タンポポたちの攻防
ある日のこと、地元の広報をツラツラと見ていたら、こんな情報が載っていました。
在来種のタンポポを守るために在来種と外来種の分布調査をします
この感じ、何やら在来種のタンポポに危機が迫っているようなニオイがします。まるで、外来種の勢力に押されて、在来種の未来は絶滅に向かっているかのような。
「分布調査」とうたっていることから、その場で外来種を駆除するまではしないのかな。でも、日本固有のタンポポを守るぞ!という使命感のもと、外来種を厄介者扱いしているのが感じられます。
西洋タンポポ(外来種)は悪者か?
確かに、西洋タンポポ(外来種)は環境省指定の要注意外来生物で、日本の侵略的外来種ワースト100に選定されています。
言ってみれば、日本の生態系や私たちの生活への影響が大きいと懸念されている外来種です。タンポポで、私たちの生活が危ぶまれる?少し考えづらいですがともかく、西洋タンポポは要注意の扱いです。
なにしろ、西洋タンポポはアポミクシスです。

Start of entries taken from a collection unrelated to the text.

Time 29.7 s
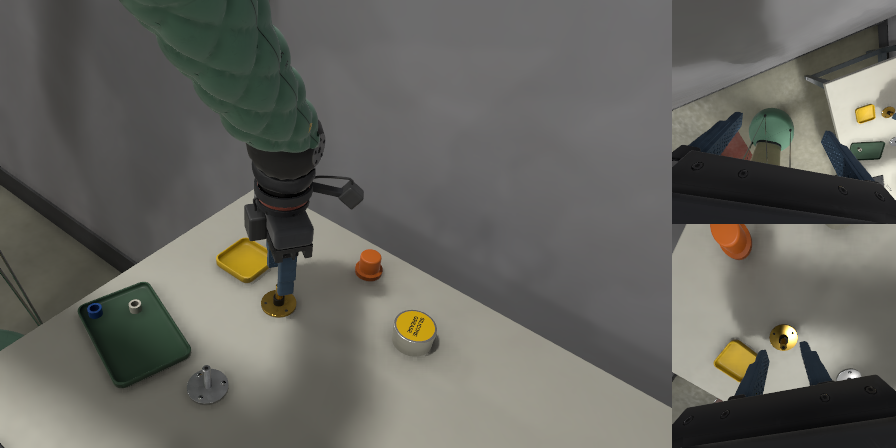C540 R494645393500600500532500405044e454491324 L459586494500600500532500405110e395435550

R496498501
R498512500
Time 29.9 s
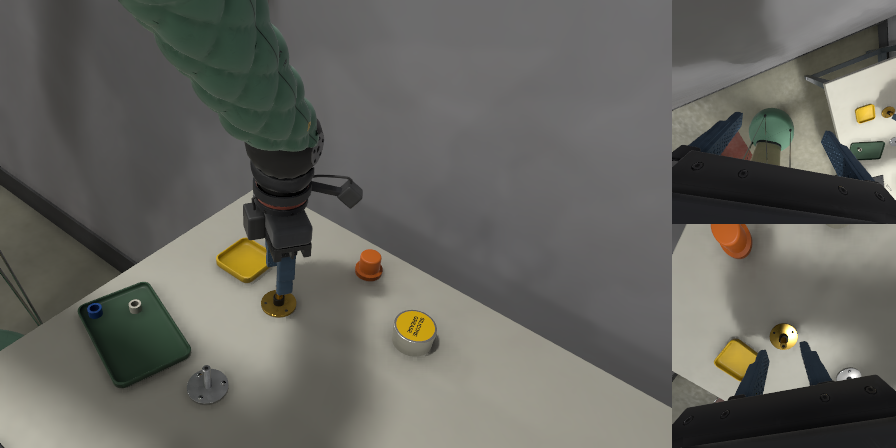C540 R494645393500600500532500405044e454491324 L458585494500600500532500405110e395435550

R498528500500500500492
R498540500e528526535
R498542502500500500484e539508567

アポミクシスって、花粉で受粉しなくても種子を作れるのです。周りに羽虫がいなくても、別のタンポポがなくても(花粉がなくても)増殖できるのです。
花が咲いている時期に、総苞片(①)が反り返っているのが外来種です。
おまけに、春だけでなくほぼ年中、花を咲かせることができます。そして、小さな種子をたくさん飛ばして、広範囲に広がっていきます。そんなわけだから、都会のコンクリートの隙間で咲いているタンポポは大抵、西洋タンポポ(外来種)だったりします。
うわぁ…、アポミクシスって、無敵な仕組みに感じます。そこにはやっぱり、日本侵略の意図が垣間見えるのですが…。(怖)
日本タンポポ(在来種)は、絶滅へ向かっているのか?
一方、在来種のタンポポは他殖です。他殖とは、同じ種でも自分のものではなない花粉がついて種子を作る流れです。だから、日本タンポポ(在来種)は群れて咲いて、羽虫に花粉を運んでもらい、種子をつけます。
花が咲いて、虫が飛んできて、受粉して、種ができる。あぁ、これこそ理科の授業で習った、わかりやすい流れ。
だからこそ、在来種は群れて咲く場所が確保できず、羽虫の少ない都会では増えることができません。でも、田舎でしっかり根を張り、生きています。また、春にしか花を咲かせないけれどその分、大きな種子をつけ、他の時期は(開花のためにエネルギーを使わず)力を蓄えています。
そうなんです。在来種は、日本の田舎でちゃんと生きています。私が住む宙ぶらりんに田舎な地域だと在来種も外来種も生きていて、更には交雑が進む、というわけでしょう。そう、アポミクシスと他殖でも交雑が起きているとのこと。で、冒頭の「タンポポ調査」が必要になるという流れでしょうか。
タンポポの分布から見えること
そもそもタンポポは、外来種のほうが強いとか優れているとかではなくて、外来種はアポミクシスという仕組みだから都会で生きることができます。反対に、田舎では他の植物との競争に負けてしまうのでしょう。
そして、在来種はもともと、日本の田舎で生きるのに適した形で強く生きています。そして種子を作りづらい都会は、生息地として選んでいません。ただし、日本の田舎が減ってきていることは、在来種が生きづらい状況ではあるのでしょうね。
これって、単に外来種分布の広がりを敵視するより、日本の田舎や自然が減ってきていること、そしてコンクリート砂漠が広がっていることを懸念したほうがいいのではないかな。そんなふうに感じるのでした。